A dangling webpage is one without any outgoing links. If the surfer lands on such a page, then we will magically teleport to another webpage on the internet. We write $$ (\alpha P + \alpha D + (1-\alpha)ve^T)\underline{x} = \underline{x}, \qquad v = (1,\ldots,1)^T/N $$ where $D = ve_{\text{hanging}}^T$ and $e_{\text{hanging}}$ is a vector such that the $j$th entry is $1$ if the $j$th webpage is dangling. We modify our code below to deal with dangling webpages.

In [5]:

```
function PageRankDangling( P::SparseMatrixCSC, α::Float64, v::Array{Float64,1} )
# Rank pages in the web, given by $P$, with a teleporting parameter of α. A matrix "D" is calculated
# to treat dangling webpages.
n = size(P,1)
s = sum(P,1)
P = P./s
eDangling = ( s[:] .== 0 )
x = ones(n)/n
# Richard's iteration to solve (αP + αD + (1-α)ve^T)x = x:
maxIter = ceil(Int,log(eps(Float64))/log(α))
for k = 1:maxIter
x = α*(P*x) + α*(dot(eDangling,x)*v) + (1-α)*v
end
return x
end
```

Out[5]:

In [6]:

```
using PyPlot
srand(1234)
n = 5000
α = .85
P = sprand(Bool, n, n, 10/n) # adjacency of outgoing links
v = ones(n)/n
@time x = PageRankDangling(P, α, v)
s = sortperm( x )
println("Top-ranking webpages: ",flipdim(s[end-9:end],1))
```

We note that we can store $P$ as $P = GS$, where $G$ is a $0$-$1$ matrix and $S$ is diagonal.
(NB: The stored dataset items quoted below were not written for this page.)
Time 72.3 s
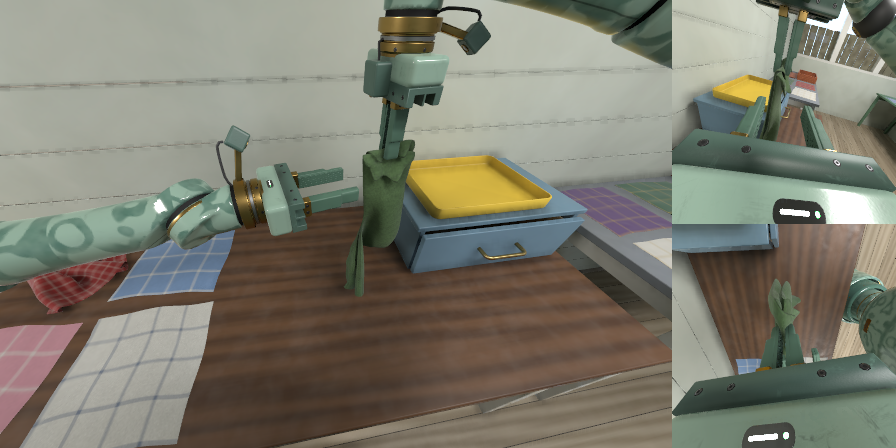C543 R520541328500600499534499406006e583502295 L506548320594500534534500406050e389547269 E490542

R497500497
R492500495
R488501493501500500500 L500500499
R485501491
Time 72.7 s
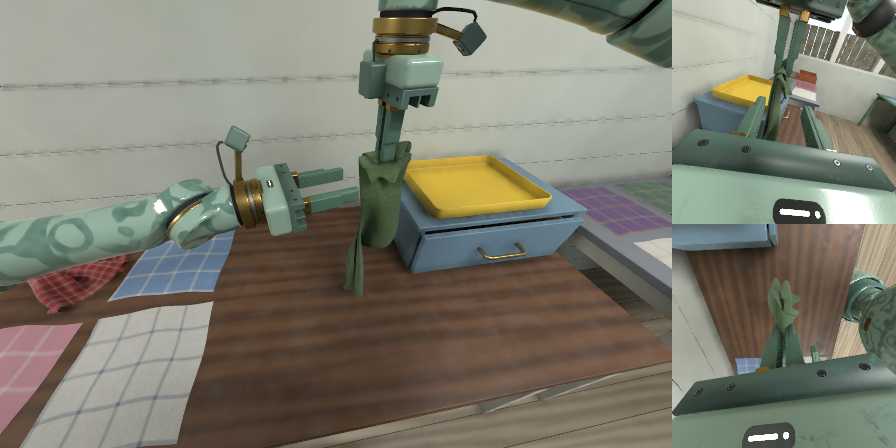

While $Px$ costs $nnz(P)$ additions and $nnz(P)$ multiplications, $G(Sx)$ costs $N$ multiplications (for $Sx$) and $nnz(P)$ additions for $G*(Sx)$.

In [7]:

```
function PageRankDangling_improvement( P::SparseMatrixCSC{Bool,Int64}, α::Float64, v::Array{Float64,1} )
# Rank pages in the web, given by $P$, with a teleporting parameter of α. A matrix "D" is calculated
# to treat dangling webpages.
n = size(P,1)
s = sum(P,1)[:]
# Normalize P and catch dangling webpages:
eDangling = ( s .== 0 )
x = ones(n)/n
# Richard's iteration to solve (αP + αD + (1-α)ve^T)x = x:
for k = 1 : ceil(Int,log(1e-6)/log(α))
x = α*(P*(x./s)) + (α*(dot(eDangling,x)-1) + 1)*v
end
return x
end
```

Out[7]:

In [8]:

```
srand(1234)
n = 100000
α = .85
P = sprand(Bool, n, n, 10/n) # adjacency of outgoing links
v = ones(n)/n
@time x = PageRankDangling_improvement(P, α, v)
s = sortperm( x[:] )
println("Top-ranking webpages: ",flipdim(s[end-9:end],1))
```

Larry Page co-founded Google Inc. with Sergey Brin in 1998. His PhD at Stanford was on understanding the internet and while studying this he came up with the beginnings of Google's PageRank algorithm.